I'm bringing up two issues in this email.  One is prior composite link
work and the other is prior methods of handling composite link, which
should be acknowledged.  After that I just have some comments and
questions on the draft.

First issue is prior composite link work, both under the name
"composite link" and under other names.

A search of US trademarks yields:

  Goods and Services     (ABANDONED) IC 009. US 021 023 026 036 038. G &
  S: Computer software, namely, routing software for use in enabling
  multiple links or fiber interfaces between routers to be grouped into
  a single logical connection
  Standard Characters Claimed   
  Mark Drawing Code   (4) STANDARD CHARACTER MARK
  Serial Number     78363042
  Filing Date       February 5, 2004
  Current Filing Basis       1B
  Original Filing Basis      1B
  Published for Opposition     June 21, 2005
  Owner   (APPLICANT) Avici Systems, Inc. CORPORATION DELAWARE 101
  Billerica Avenue North Billerica MASSACHUSETTS 018621256
  Attorney of Record     John L. DuPre'
  Type of Mark   TRADEMARK
  Register       PRINCIPAL
  Live/Dead Indicator   DEAD
  Abandonment Date      September 14, 2007

Since this may predate (and certainly overlaps) the ITU use of the
term "composite link", I think Avici should be acknowledged if we
continue to use the term composite link.

The definition is nice:

  Computer software, namely, routing software for use in enabling
  multiple links or fiber interfaces between routers to be grouped
  into a single logical connection.

Note that ITU's G.800 does not define what a composite link is and
only mentions composite four times in the document, including use of
composite link and composite trail.  The figure indicates that a
composite link is "inverse multiplexing".  For this reason, I don't
think G.800 should be referenced because its a big load of **** with
only slight mention of CL.

Prior to the registered tradement, composite link was used by Avici as
a plain old trademark.  Although the registered trademark does not
predate Ethernet Link Aggregation, the product and technique to which
the registered trademark applies does predate it (1998 vs circa 2000
for IEEE).  The techniques are the same expect IEEE focused solely on
Ethernet, while Avici made use of extensions to PPP (as in POS).
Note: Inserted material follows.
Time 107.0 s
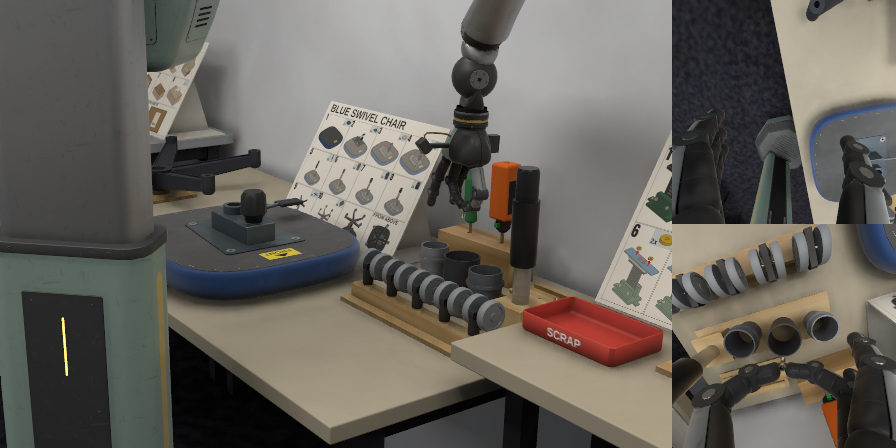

In any case the aspect of the composite link dealt with in IEEE 802.1x
or Avici's composite link was the protocol to negociate the binding.

Second issue is how CL has been handed in the past.

Whether it was two links to two places that took completely different
paths (trails in ITU speak but this is IETF where we say path), or two
parallel links, this has been called ECMP in IETF (and elsewhere) for
two decades or more.  Both ISIS and OSPF use the term ECMP.  The
techniques used for ECMP load balance was discussed on IETF lists
quite a bit in the early to mid-1990s.  The three techniques applied
to IP networks (in the terminology of that time) were:

  1.  per packet load balance
  2.  per bit or byte load balance aka bit striping or inverse-mux
  3.  IP src/dst hash

The second is applicable only to parallel links.  Using larger chunks
it is also the technique used in MPPP (multilink PPP).  MPPP is also
sometimes abbreviated PPP-ML, though not in the RFC.  MPPP is no
longer of much interest as it was only applied to low speed links.

The per packet load balance caused packet reorder and a great deal of
grief for service providers, hence the abundance of discussion within
IETF at the time.  The use of IP src/dst hash, while widespread and
widely discussed, did not get documented in an RFC until Chris Hopps
and Dave Thaler wrote RFC 2991 "Multipath Issues in Unicast and
Multicast Next-Hop Selection" and RFC 2992 "Analysis of an Equal-Cost
Multi-Path Algorithm" in November 2000.  (at least AFAIK).

The IP src/dst technique itself is beleived to have originated in the
T1-NSFNET, which puts its use back to circa 1987.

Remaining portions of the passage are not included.